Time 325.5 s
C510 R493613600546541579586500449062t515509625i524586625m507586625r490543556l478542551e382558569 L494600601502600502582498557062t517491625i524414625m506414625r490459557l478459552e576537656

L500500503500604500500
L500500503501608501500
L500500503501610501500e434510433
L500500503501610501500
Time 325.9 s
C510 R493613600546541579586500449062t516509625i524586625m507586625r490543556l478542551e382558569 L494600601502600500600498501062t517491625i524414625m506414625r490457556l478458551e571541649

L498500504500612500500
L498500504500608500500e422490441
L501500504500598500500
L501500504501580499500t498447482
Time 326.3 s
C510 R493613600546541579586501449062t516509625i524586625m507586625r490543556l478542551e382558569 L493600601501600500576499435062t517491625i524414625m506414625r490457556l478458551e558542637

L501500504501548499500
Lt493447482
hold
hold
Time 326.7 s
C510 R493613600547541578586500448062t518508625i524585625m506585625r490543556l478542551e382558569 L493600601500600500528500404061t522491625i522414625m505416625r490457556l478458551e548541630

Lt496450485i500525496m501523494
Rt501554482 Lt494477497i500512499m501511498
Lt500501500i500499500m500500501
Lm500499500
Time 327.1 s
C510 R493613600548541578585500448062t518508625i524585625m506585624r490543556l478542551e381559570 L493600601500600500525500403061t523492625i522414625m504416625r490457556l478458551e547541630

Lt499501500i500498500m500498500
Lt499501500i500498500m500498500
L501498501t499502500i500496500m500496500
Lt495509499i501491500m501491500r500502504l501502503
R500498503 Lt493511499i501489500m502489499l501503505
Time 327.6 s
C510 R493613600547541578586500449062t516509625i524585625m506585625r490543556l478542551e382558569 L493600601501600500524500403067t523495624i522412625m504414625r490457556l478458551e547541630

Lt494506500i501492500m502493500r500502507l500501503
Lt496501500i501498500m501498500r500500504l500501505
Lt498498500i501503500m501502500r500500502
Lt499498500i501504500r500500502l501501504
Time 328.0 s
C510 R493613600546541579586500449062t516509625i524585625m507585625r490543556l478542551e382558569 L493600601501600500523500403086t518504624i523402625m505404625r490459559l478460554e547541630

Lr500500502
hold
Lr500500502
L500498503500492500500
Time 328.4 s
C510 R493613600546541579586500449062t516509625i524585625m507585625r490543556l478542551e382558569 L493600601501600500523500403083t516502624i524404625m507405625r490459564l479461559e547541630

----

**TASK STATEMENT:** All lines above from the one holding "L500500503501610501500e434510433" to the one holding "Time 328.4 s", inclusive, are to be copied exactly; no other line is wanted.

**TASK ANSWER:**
L500500503501610501500e434510433
L500500503501610501500
Time 325.9 s
C510 R493613600546541579586500449062t516509625i524586625m507586625r490543556l478542551e382558569 L494600601502600500600498501062t517491625i524414625m506414625r490457556l478458551e571541649

L498500504500612500500
L498500504500608500500e422490441
L501500504500598500500
L501500504501580499500t498447482
Time 326.3 s
C510 R493613600546541579586501449062t516509625i524586625m507586625r490543556l478542551e382558569 L493600601501600500576499435062t517491625i524414625m506414625r490457556l478458551e558542637

L501500504501548499500
Lt493447482
hold
hold
Time 326.7 s
C510 R493613600547541578586500448062t518508625i524585625m506585625r490543556l478542551e382558569 L493600601500600500528500404061t522491625i522414625m505416625r490457556l478458551e548541630

Lt496450485i500525496m501523494
Rt501554482 Lt494477497i500512499m501511498
Lt500501500i500499500m500500501
Lm500499500
Time 327.1 s
C510 R493613600548541578585500448062t518508625i524585625m506585624r490543556l478542551e381559570 L493600601500600500525500403061t523492625i522414625m504416625r490457556l478458551e547541630

Lt499501500i500498500m500498500
Lt499501500i500498500m500498500
L501498501t499502500i500496500m500496500
Lt495509499i501491500m501491500r500502504l501502503
R500498503 Lt493511499i501489500m502489499l501503505
Time 327.6 s
C510 R493613600547541578586500449062t516509625i524585625m506585625r490543556l478542551e382558569 L493600601501600500524500403067t523495624i522412625m504414625r490457556l478458551e547541630

Lt494506500i501492500m502493500r500502507l500501503
Lt496501500i501498500m501498500r500500504l500501505
Lt498498500i501503500m501502500r500500502
Lt499498500i501504500r500500502l501501504
Time 328.0 s
C510 R493613600546541579586500449062t516509625i524585625m507585625r490543556l478542551e382558569 L493600601501600500523500403086t518504624i523402625m505404625r490459559l478460554e547541630

Lr500500502
hold
Lr500500502
L500498503500492500500
Time 328.4 s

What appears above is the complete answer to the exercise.